The poor evzones (soldiers with skirts and pom poms) have to stand their for hours, and have the sweat wiped off their brow by men in more comfortable camouflage.
So if anyone finds out who it was, let me know. I’ve been trawling Greek news sites and had no luck. I did see something about Yanis Varoufakis, though, whose t-shirt caused a bit of a stir on Wednesday. It’s the same shade as the one we saw the guy on the scooter wearing… could Konstantinos really have been right? I’d love for that to be true.
Continuing through the serene National Gardens, past Syntagma for the last time, then back through Plaka, I soaked up the last bit of sun and Greek atmosphere I’d see for a long, long time. Since me and mum are basically Segway pros (we chose not to wear a helmet, we like to live dangerously), we had enough time to zip round the base of the Acropolis, on the bustling pedestrian thoroughfare that is Dionysiou Areopagitou. This is the second most expensive street in Athens, and boy can you tell. Not a bit of rubbish or loose electrics in sight.
Our guide took us to the top of the Pnyx hill, which according to the Greeks was the first parliament ever, though I think the Icelanders would disagree with that. Suck it Iceland, the Vikings didn’t bother with democracy until a millennium later. I’m sorry, that was rude. Anyway, the views from the top are stunning, as you get a view of the entire valley and contoured landscape around the city. The best thing was, you didn’t have to walk.

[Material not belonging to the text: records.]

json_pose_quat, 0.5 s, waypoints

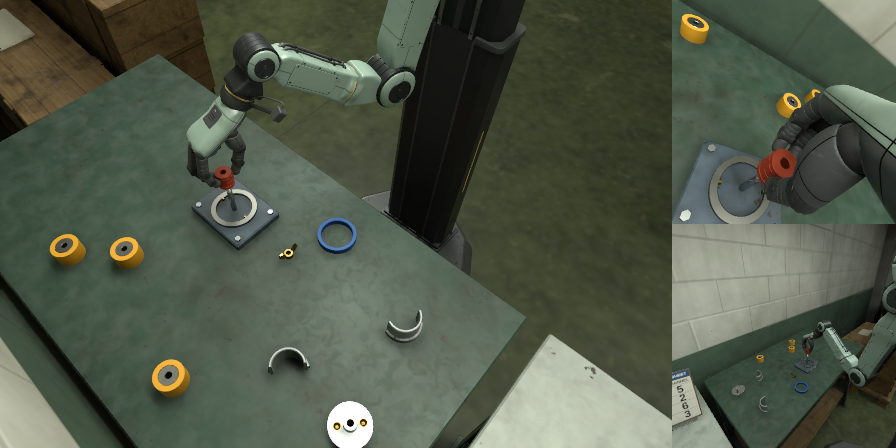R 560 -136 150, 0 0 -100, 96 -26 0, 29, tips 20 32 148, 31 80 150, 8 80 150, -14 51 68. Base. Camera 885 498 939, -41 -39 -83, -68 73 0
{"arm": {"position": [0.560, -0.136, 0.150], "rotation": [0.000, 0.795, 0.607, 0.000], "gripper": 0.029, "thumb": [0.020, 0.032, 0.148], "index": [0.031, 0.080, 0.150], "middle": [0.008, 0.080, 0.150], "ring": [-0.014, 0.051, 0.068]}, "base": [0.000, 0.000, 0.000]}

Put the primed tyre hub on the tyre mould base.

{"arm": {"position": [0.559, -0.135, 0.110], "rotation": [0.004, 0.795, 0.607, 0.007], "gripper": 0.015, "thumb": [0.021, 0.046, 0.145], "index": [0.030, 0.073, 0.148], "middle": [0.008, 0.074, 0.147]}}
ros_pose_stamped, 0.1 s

My attempt at looking cool. I think I am outshone by that beautiful temple over there.
Heartbroken at the fact I had to leave, I made sure to stock up on some naff souvenirs before we made our way to the airport. I definitely don’t need olive oil soap or a cute little ceramic Greek Orthodox church – especially since I’m an atheist – but I wanted it. I did also buy some black olive tapenade, which it turns out you can buy at Waitrose, but oh well. I’m a tourist and I’m allowed.
As my journey began, I had no idea it was to be so long and hellish. We waited half an hour in the stuffy confines of the metro for the next airport train, only to end up talking to some nervous British tourists who couldn’t find the train despite it clearly saying ‘AIRPORT’, with a picture of a plane on the doors. They were nice enough people, but we are dreadfully grouchy, so we were pleased to be by ourselves again in the airport.

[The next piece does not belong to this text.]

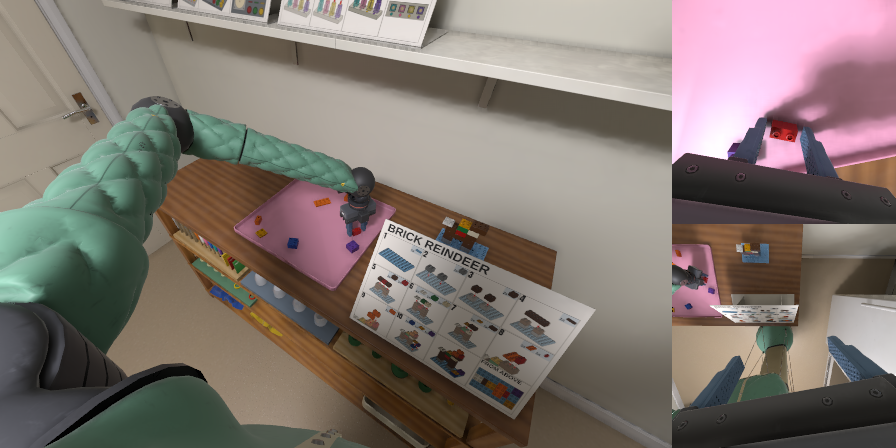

I popped to the Eleftherios Venizelos exhibition, a small museum about the airport’s namesake. I studied this guy a lot at uni, as I find him utterly fascinating. The Greeks call him the father of their nation, because he brought a lot of ethnic Greeks and Greek lands under a singular state for the first time in history. I guess you could say he’s a pretty cool dude.
Pleased to be seeing you again, friend. Hope my studies were worthy!

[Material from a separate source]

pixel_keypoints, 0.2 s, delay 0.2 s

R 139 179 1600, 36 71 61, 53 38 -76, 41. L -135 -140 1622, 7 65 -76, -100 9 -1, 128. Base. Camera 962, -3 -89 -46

We boarded the plane and settled in for the journey, I got my knitting and Gilmore Girls all ready to go. However, another Brit was in the seat next to us, and he was very talkative. More talkative than me, would you believe? I know, it’s difficult. Anyway after the third hour of being intensely chatted to my neck was hurting and I was flagging.
Thankfully, my dad was waiting for us at the airport with the promise of a silent car and some sandwiches, which we gladly accepted. The world had other ideas for our journey, though, so not only did we get stuck in a car park traffic jam for 20 minutes, the M3 was also closed, big-time. The diversion sent us all the way through my old stomping ground of Egham (seeing my university and the students wandering about at 1AM strangely made me miss my life there), through some weird Surrey towns, before we finally were on the home straight.
We got in about 3AM, and needless to say I’ve done virtually nothing today, except watch Gilmore Girls and pine for Athens. Who knows when I’ll visit again, but I’ve made a pact with myself. I mustn’t be away for more than a year, because I get depressed if I don’t see it, and there is so much more to do there. I need my Greek to improve, and I’ll see my friends more. I promise that to myself.
Until next year, beautiful, crazy, sunny, wonderful Greece.